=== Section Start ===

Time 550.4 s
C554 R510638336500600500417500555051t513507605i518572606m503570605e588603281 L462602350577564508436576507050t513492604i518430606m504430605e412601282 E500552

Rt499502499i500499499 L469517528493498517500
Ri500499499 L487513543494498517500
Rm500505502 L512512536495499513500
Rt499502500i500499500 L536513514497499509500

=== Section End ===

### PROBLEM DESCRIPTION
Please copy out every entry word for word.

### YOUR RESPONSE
Time 550.4 s
C554 R510638336500600500417500555051t513507605i518572606m503570605e588603281 L462602350577564508436576507050t513492604i518430606m504430605e412601282 E500552

Rt499502499i500499499 L469517528493498517500
Ri500499499 L487513543494498517500
Rm500505502 L512512536495499513500
Rt499502500i500499500 L536513514497499509500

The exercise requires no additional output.